El primero fue que la guerra tenía como protagonista central a la Unión Soviética y su defensa incondicional era un punto basal del programa revolucionario. Las potencias imperialistas entendían que los únicos capaces de derrotar al Estado obrero eran los nazis y durante años habían alentado subrepticiamente que Hitler fuera en esa dirección para la conquista del llamado Lebensraum (“espacio vital alemán”). Eso se concretó a mediados de 1941, con la “Operación barbarroja”, cuando los nazis invadieron Rusia masacrando civiles, montando campos de exterminio para la limpieza étnica de judíos y eslavos, devastando pueblos y tierras. La defensa de la URSS y sus conquistas asumió entonces un carácter bien concreto, convirtiéndose en una bandera de lucha del movimiento obrero mundial contra el imperialismo.


La Segunda Guerra Mundial supuso la militarización de la población civil -tanto en el frente, con la conformación de ejércitos de masas, como en las retaguardias, con el montaje de una industria armamentística a escala inédita- y la acción de milicias partisanas que dieron un carácter de guerra civil al conflicto. Las masas en armas se abrieron paso en un proceso revolucionario que se extendió de China al Medio Oriente, de Francia a la Unión Soviética, de Italia a Checoslovaquia, de los Balcanes a Indochina. Levantamientos, milicias populares, comités obreros y un principio de organización de doble poder, muchos de ellos influenciados por un stalinismo que se orientaba hacia un acuerdo con el imperialismo. La participación en la lucha armada y la caracterización de la cuestión militar fue uno de los grandes debates en la Cuarta Internacional.

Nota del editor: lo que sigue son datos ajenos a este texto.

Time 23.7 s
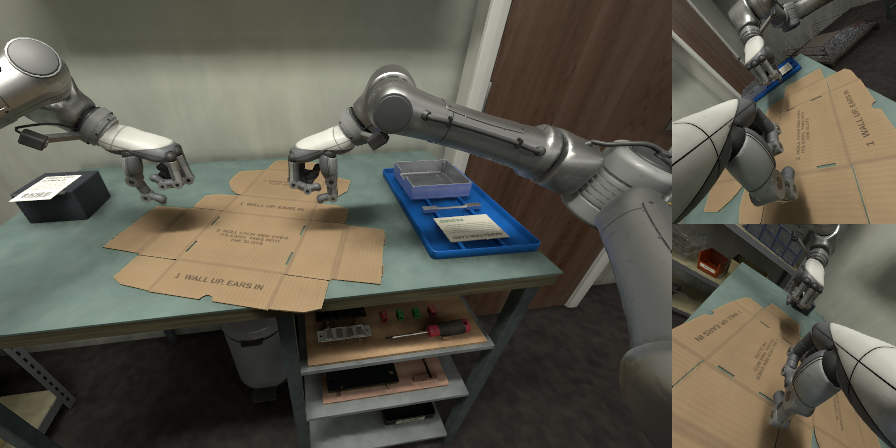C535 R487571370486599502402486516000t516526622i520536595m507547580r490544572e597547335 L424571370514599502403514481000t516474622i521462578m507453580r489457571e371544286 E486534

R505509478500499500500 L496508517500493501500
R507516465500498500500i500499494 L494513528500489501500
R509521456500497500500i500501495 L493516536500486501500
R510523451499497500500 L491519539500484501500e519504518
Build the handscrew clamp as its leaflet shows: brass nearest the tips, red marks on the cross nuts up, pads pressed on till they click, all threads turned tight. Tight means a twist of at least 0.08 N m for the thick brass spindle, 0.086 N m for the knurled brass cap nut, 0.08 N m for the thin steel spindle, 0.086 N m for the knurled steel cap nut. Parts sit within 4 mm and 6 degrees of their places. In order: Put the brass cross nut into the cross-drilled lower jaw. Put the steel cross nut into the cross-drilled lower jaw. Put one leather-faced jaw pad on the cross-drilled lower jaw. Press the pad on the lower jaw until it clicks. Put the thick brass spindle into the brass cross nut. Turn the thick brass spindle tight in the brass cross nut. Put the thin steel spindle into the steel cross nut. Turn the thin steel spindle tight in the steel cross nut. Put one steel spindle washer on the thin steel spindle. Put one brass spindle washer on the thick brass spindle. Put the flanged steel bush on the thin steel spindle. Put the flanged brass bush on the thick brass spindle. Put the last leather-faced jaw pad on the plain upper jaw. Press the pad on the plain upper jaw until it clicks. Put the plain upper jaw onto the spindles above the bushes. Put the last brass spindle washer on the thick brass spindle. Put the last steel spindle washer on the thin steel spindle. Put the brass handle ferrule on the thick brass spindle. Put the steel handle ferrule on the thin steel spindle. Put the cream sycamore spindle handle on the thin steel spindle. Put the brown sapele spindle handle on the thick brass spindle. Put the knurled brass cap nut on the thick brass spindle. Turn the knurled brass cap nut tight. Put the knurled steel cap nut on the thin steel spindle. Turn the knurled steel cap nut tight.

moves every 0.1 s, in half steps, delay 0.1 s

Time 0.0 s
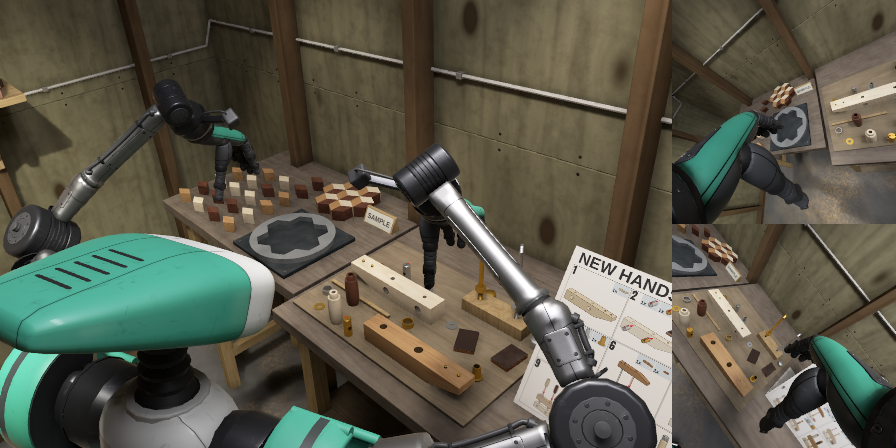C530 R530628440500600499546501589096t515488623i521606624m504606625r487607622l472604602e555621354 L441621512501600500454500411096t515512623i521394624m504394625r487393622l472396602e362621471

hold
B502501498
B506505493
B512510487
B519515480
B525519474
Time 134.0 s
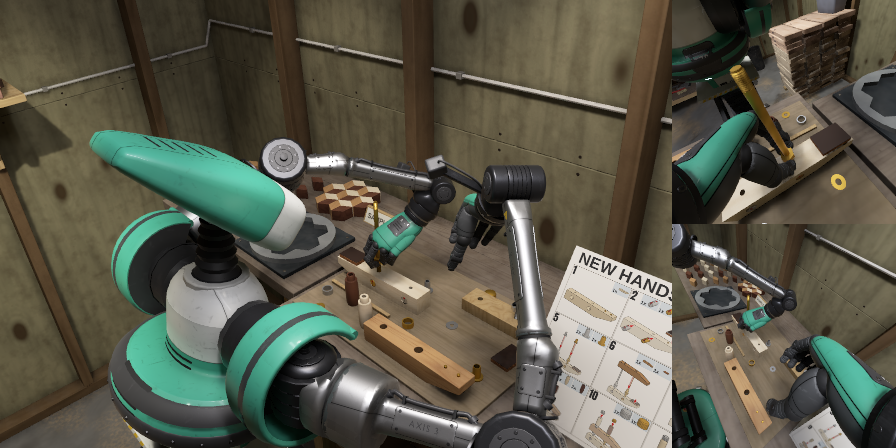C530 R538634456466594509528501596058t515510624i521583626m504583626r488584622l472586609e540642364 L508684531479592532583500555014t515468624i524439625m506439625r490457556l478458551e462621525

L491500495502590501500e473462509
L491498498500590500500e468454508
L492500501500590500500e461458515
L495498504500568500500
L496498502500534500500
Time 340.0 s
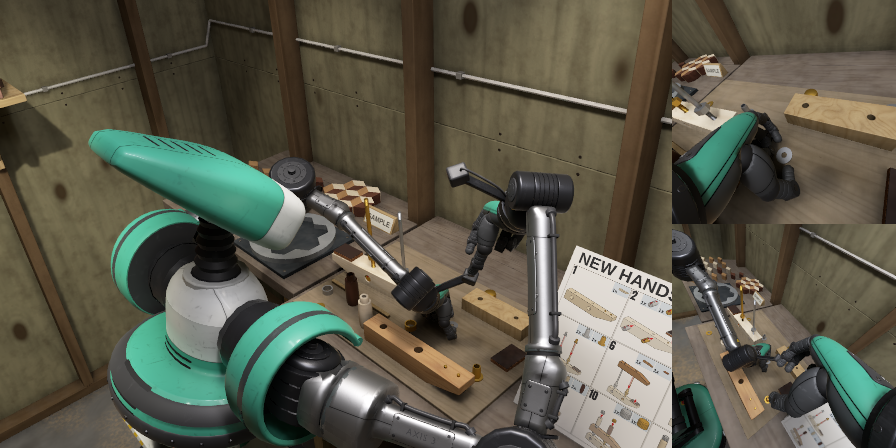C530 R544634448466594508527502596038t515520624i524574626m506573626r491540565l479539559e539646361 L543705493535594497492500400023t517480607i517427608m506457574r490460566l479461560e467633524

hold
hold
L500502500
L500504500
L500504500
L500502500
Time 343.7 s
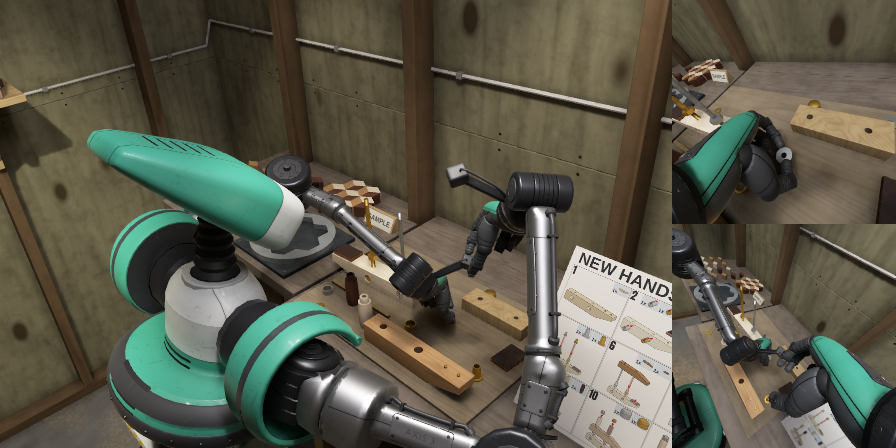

La guerra mundial planteó nuevos problemas en la lucha nacional. A diferencia de la Gran Guerra (1914-1918), buena parte de los combates se libraron contra tropas de ocupación. En los países derrotados se construyeron fuertes movimientos de resistencia, lucha y sabotaje por la expulsión de los invasores que habían contado con el apoyo y colaboración de la mayoría de las burguesías, aristocracias y partidos. El caso francés fue emblemático y parteaguas en la política de las secciones trotskistas en ese país. La lucha contra el ocupante extranjero también jugó un papel central para abrir procesos revolucionarios y guerras civiles (Yugoslavia, Grecia) o para la lucha por la independencia y la descolonización en Asia, siendo China su capítulo más decisivo.


La guerra y su desenlace plantearon también un debate en torno de las perspectivas que se ceñían sobre Europa y si la lucha contra el nazi-fascismo suponía una “revolución democrática”, tanto en los países ocupados como en Alemania e Italia.


Los debates en torno de la defensa de la Unión Soviética, el derrotismo revolucionario y el defensismo del propio país frente a la ocupación fascista, la participación en la lucha armada, la liberación nacional en las colonias dominaron al movimiento trotskista durante y después de la guerra. La represión y la desconexión entre la dirección y sus secciones contribuyeron a una gran dispersión política y organizativa. Pero esta no fue más que el escenario de fuertes crisis y disputas políticas internas, tanto en la dirección como en las diferentes secciones de la Cuarta Internacional. De esto trataremos en próximas notas.